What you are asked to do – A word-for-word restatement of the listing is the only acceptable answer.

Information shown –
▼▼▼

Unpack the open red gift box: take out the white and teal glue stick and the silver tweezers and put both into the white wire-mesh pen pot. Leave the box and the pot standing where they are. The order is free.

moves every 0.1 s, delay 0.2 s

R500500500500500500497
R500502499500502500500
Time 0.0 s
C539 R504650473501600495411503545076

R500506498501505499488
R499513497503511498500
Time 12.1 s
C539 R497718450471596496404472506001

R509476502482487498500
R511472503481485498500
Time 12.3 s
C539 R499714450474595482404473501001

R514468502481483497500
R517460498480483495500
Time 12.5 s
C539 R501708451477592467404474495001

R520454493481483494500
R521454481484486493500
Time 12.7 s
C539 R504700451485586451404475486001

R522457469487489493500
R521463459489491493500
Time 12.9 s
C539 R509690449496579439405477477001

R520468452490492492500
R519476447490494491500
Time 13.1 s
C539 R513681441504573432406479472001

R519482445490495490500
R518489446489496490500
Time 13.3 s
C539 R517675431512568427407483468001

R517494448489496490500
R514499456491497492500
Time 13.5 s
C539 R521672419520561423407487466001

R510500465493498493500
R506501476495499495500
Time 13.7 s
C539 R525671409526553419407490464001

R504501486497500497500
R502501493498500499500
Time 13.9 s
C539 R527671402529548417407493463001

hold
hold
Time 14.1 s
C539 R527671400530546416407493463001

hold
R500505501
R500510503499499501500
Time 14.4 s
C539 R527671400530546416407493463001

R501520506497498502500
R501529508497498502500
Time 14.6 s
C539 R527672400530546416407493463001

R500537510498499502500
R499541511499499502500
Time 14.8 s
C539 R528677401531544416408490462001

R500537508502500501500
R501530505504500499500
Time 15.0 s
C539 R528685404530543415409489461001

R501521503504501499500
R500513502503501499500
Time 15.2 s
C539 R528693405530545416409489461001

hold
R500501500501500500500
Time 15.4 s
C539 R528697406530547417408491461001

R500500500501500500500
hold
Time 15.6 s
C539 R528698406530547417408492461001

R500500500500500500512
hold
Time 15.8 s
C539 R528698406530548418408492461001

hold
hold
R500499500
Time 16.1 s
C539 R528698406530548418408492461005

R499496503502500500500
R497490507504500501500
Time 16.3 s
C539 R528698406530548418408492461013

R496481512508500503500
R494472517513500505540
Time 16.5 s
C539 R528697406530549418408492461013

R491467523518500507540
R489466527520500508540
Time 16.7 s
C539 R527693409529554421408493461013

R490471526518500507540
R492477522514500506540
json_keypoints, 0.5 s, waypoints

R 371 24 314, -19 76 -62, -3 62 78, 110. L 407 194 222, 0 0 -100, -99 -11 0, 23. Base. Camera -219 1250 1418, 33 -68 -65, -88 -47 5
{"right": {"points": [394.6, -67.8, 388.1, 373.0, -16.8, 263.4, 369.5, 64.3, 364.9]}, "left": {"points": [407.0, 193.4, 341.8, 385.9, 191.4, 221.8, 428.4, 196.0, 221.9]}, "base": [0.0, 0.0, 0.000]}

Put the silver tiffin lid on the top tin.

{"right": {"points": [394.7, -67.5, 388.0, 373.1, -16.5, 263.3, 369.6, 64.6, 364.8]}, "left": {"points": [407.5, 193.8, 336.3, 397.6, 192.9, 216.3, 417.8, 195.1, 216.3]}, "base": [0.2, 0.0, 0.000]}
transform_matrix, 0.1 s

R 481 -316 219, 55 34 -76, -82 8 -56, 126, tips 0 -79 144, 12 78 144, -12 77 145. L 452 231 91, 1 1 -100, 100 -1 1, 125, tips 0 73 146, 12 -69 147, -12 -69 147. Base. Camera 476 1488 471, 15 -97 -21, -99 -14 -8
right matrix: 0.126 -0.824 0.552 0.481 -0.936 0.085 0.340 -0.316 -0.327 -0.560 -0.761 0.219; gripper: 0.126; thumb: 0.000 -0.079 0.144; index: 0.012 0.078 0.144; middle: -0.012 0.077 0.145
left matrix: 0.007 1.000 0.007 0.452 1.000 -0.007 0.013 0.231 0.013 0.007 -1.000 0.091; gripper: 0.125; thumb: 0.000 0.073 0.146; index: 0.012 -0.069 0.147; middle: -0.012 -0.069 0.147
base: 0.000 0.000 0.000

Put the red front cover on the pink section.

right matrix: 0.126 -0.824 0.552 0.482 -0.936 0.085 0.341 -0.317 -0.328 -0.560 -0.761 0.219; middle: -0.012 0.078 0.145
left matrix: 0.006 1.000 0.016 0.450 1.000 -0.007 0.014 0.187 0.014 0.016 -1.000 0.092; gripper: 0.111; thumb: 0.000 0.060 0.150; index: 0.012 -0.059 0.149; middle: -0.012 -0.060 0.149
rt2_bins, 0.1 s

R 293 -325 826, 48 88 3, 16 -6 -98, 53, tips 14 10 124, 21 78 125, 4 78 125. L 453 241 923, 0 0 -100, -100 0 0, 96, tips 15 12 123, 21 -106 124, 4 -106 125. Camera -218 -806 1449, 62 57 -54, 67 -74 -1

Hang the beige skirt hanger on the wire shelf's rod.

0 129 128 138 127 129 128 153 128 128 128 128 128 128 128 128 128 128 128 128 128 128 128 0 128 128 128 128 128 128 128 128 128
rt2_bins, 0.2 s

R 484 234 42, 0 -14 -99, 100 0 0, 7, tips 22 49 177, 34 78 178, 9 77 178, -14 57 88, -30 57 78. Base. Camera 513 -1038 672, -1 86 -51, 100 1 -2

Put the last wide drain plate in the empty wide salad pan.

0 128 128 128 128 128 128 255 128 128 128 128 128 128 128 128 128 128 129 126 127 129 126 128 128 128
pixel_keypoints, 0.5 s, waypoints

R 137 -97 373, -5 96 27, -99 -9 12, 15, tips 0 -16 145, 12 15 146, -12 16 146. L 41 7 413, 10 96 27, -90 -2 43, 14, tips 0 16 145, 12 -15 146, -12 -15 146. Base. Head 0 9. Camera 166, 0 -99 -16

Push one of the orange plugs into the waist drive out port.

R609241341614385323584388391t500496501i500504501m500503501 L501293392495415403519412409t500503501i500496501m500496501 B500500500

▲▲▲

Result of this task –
Unpack the open red gift box: take out the white and teal glue stick and the silver tweezers and put both into the white wire-mesh pen pot. Leave the box and the pot standing where they are. The order is free.

moves every 0.1 s, delay 0.2 s

R500500500500500500497
R500502499500502500500
Time 0.0 s
C539 R504650473501600495411503545076

R500506498501505499488
R499513497503511498500
Time 12.1 s
C539 R497718450471596496404472506001

R509476502482487498500
R511472503481485498500
Time 12.3 s
C539 R499714450474595482404473501001

R514468502481483497500
R517460498480483495500
Time 12.5 s
C539 R501708451477592467404474495001

R520454493481483494500
R521454481484486493500
Time 12.7 s
C539 R504700451485586451404475486001

R522457469487489493500
R521463459489491493500
Time 12.9 s
C539 R509690449496579439405477477001

R520468452490492492500
R519476447490494491500
Time 13.1 s
C539 R513681441504573432406479472001

R519482445490495490500
R518489446489496490500
Time 13.3 s
C539 R517675431512568427407483468001

R517494448489496490500
R514499456491497492500
Time 13.5 s
C539 R521672419520561423407487466001

R510500465493498493500
R506501476495499495500
Time 13.7 s
C539 R525671409526553419407490464001

R504501486497500497500
R502501493498500499500
Time 13.9 s
C539 R527671402529548417407493463001

hold
hold
Time 14.1 s
C539 R527671400530546416407493463001

hold
R500505501
R500510503499499501500
Time 14.4 s
C539 R527671400530546416407493463001

R501520506497498502500
R501529508497498502500
Time 14.6 s
C539 R527672400530546416407493463001

R500537510498499502500
R499541511499499502500
Time 14.8 s
C539 R528677401531544416408490462001

R500537508502500501500
R501530505504500499500
Time 15.0 s
C539 R528685404530543415409489461001

R501521503504501499500
R500513502503501499500
Time 15.2 s
C539 R528693405530545416409489461001

hold
R500501500501500500500
Time 15.4 s
C539 R528697406530547417408491461001

R500500500501500500500
hold
Time 15.6 s
C539 R528698406530547417408492461001

R500500500500500500512
hold
Time 15.8 s
C539 R528698406530548418408492461001

hold
hold
R500499500
Time 16.1 s
C539 R528698406530548418408492461005

R499496503502500500500
R497490507504500501500
Time 16.3 s
C539 R528698406530548418408492461013

R496481512508500503500
R494472517513500505540
Time 16.5 s
C539 R528697406530549418408492461013

R491467523518500507540
R489466527520500508540
Time 16.7 s
C539 R527693409529554421408493461013

R490471526518500507540
R492477522514500506540
json_keypoints, 0.5 s, waypoints

R 371 24 314, -19 76 -62, -3 62 78, 110. L 407 194 222, 0 0 -100, -99 -11 0, 23. Base. Camera -219 1250 1418, 33 -68 -65, -88 -47 5
{"right": {"points": [394.6, -67.8, 388.1, 373.0, -16.8, 263.4, 369.5, 64.3, 364.9]}, "left": {"points": [407.0, 193.4, 341.8, 385.9, 191.4, 221.8, 428.4, 196.0, 221.9]}, "base": [0.0, 0.0, 0.000]}

Put the silver tiffin lid on the top tin.

{"right": {"points": [394.7, -67.5, 388.0, 373.1, -16.5, 263.3, 369.6, 64.6, 364.8]}, "left": {"points": [407.5, 193.8, 336.3, 397.6, 192.9, 216.3, 417.8, 195.1, 216.3]}, "base": [0.2, 0.0, 0.000]}
transform_matrix, 0.1 s

R 481 -316 219, 55 34 -76, -82 8 -56, 126, tips 0 -79 144, 12 78 144, -12 77 145. L 452 231 91, 1 1 -100, 100 -1 1, 125, tips 0 73 146, 12 -69 147, -12 -69 147. Base. Camera 476 1488 471, 15 -97 -21, -99 -14 -8
right matrix: 0.126 -0.824 0.552 0.481 -0.936 0.085 0.340 -0.316 -0.327 -0.560 -0.761 0.219; gripper: 0.126; thumb: 0.000 -0.079 0.144; index: 0.012 0.078 0.144; middle: -0.012 0.077 0.145
left matrix: 0.007 1.000 0.007 0.452 1.000 -0.007 0.013 0.231 0.013 0.007 -1.000 0.091; gripper: 0.125; thumb: 0.000 0.073 0.146; index: 0.012 -0.069 0.147; middle: -0.012 -0.069 0.147
base: 0.000 0.000 0.000

Put the red front cover on the pink section.

right matrix: 0.126 -0.824 0.552 0.482 -0.936 0.085 0.341 -0.317 -0.328 -0.560 -0.761 0.219; middle: -0.012 0.078 0.145
left matrix: 0.006 1.000 0.016 0.450 1.000 -0.007 0.014 0.187 0.014 0.016 -1.000 0.092; gripper: 0.111; thumb: 0.000 0.060 0.150; index: 0.012 -0.059 0.149; middle: -0.012 -0.060 0.149
rt2_bins, 0.1 s

R 293 -325 826, 48 88 3, 16 -6 -98, 53, tips 14 10 124, 21 78 125, 4 78 125. L 453 241 923, 0 0 -100, -100 0 0, 96, tips 15 12 123, 21 -106 124, 4 -106 125. Camera -218 -806 1449, 62 57 -54, 67 -74 -1

Hang the beige skirt hanger on the wire shelf's rod.

0 129 128 138 127 129 128 153 128 128 128 128 128 128 128 128 128 128 128 128 128 128 128 0 128 128 128 128 128 128 128 128 128
rt2_bins, 0.2 s

R 484 234 42, 0 -14 -99, 100 0 0, 7, tips 22 49 177, 34 78 178, 9 77 178, -14 57 88, -30 57 78. Base. Camera 513 -1038 672, -1 86 -51, 100 1 -2

Put the last wide drain plate in the empty wide salad pan.

0 128 128 128 128 128 128 255 128 128 128 128 128 128 128 128 128 128 129 126 127 129 126 128 128 128
pixel_keypoints, 0.5 s, waypoints

R 137 -97 373, -5 96 27, -99 -9 12, 15, tips 0 -16 145, 12 15 146, -12 16 146. L 41 7 413, 10 96 27, -90 -2 43, 14, tips 0 16 145, 12 -15 146, -12 -15 146. Base. Head 0 9. Camera 166, 0 -99 -16

Push one of the orange plugs into the waist drive out port.

R609241341614385323584388391t500496501i500504501m500503501 L501293392495415403519412409t500503501i500496501m500496501 B500500500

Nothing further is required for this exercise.